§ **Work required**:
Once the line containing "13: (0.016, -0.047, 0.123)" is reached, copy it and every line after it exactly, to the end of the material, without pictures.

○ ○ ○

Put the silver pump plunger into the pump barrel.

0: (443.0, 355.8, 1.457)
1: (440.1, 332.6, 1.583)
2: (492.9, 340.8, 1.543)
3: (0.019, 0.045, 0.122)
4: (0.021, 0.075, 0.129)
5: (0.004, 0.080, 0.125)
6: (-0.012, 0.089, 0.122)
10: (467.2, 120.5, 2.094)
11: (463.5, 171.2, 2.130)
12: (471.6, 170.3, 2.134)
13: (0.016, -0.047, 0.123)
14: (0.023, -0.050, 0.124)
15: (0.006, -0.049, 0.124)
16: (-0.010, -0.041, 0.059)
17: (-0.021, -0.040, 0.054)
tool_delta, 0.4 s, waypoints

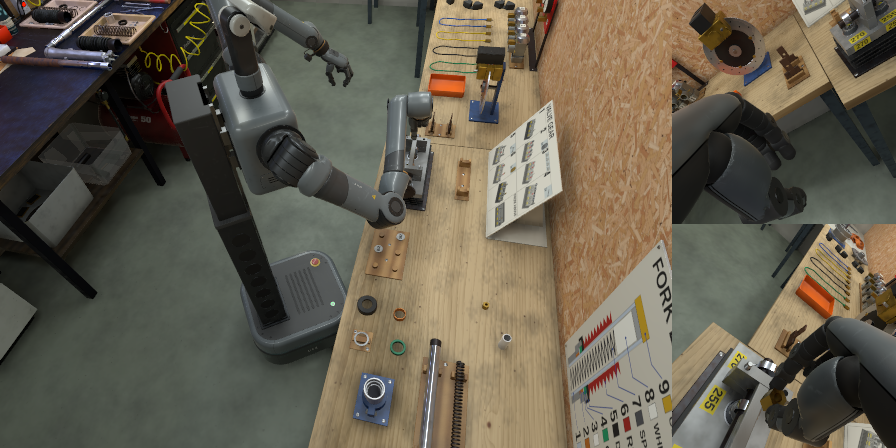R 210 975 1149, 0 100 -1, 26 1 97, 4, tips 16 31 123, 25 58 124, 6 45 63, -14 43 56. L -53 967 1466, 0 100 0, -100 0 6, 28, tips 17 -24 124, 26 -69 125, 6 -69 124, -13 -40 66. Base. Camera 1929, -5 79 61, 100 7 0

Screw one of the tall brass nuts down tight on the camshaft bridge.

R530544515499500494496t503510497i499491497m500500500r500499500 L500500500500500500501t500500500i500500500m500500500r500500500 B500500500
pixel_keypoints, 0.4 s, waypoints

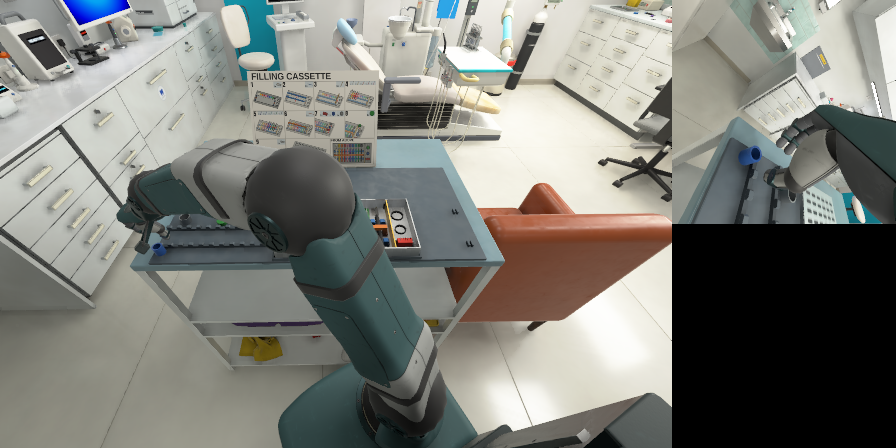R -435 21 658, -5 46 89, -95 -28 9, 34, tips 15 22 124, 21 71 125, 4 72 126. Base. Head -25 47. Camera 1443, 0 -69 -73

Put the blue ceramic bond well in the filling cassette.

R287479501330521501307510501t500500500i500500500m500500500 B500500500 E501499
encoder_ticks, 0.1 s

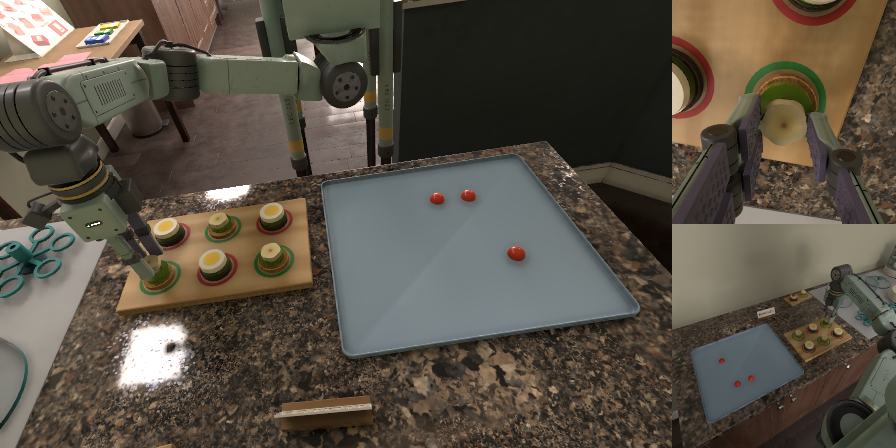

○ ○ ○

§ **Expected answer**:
13: (0.016, -0.047, 0.123)
14: (0.023, -0.050, 0.124)
15: (0.006, -0.049, 0.124)
16: (-0.010, -0.041, 0.059)
17: (-0.021, -0.040, 0.054)
tool_delta, 0.4 s, waypoints

R 210 975 1149, 0 100 -1, 26 1 97, 4, tips 16 31 123, 25 58 124, 6 45 63, -14 43 56. L -53 967 1466, 0 100 0, -100 0 6, 28, tips 17 -24 124, 26 -69 125, 6 -69 124, -13 -40 66. Base. Camera 1929, -5 79 61, 100 7 0

Screw one of the tall brass nuts down tight on the camshaft bridge.

R530544515499500494496t503510497i499491497m500500500r500499500 L500500500500500500501t500500500i500500500m500500500r500500500 B500500500
pixel_keypoints, 0.4 s, waypoints

R -435 21 658, -5 46 89, -95 -28 9, 34, tips 15 22 124, 21 71 125, 4 72 126. Base. Head -25 47. Camera 1443, 0 -69 -73

Put the blue ceramic bond well in the filling cassette.

R287479501330521501307510501t500500500i500500500m500500500 B500500500 E501499
encoder_ticks, 0.1 s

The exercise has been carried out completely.